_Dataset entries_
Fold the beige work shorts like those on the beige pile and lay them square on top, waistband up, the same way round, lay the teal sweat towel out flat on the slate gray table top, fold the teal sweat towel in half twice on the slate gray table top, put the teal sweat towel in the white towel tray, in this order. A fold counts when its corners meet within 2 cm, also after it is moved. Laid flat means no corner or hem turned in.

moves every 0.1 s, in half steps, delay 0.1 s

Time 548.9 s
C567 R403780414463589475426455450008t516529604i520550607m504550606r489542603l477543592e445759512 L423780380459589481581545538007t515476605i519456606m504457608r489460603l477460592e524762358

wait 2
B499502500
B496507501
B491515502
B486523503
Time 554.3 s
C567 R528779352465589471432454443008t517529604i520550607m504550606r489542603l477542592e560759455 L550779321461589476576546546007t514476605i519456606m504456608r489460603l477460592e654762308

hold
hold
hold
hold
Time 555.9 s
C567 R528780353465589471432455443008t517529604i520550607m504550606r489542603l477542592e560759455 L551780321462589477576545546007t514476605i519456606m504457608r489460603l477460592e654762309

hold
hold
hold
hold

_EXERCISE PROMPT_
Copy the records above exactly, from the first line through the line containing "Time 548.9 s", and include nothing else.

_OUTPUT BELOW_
Fold the beige work shorts like those on the beige pile and lay them square on top, waistband up, the same way round, lay the teal sweat towel out flat on the slate gray table top, fold the teal sweat towel in half twice on the slate gray table top, put the teal sweat towel in the white towel tray, in this order. A fold counts when its corners meet within 2 cm, also after it is moved. Laid flat means no corner or hem turned in.

moves every 0.1 s, in half steps, delay 0.1 s

Time 548.9 s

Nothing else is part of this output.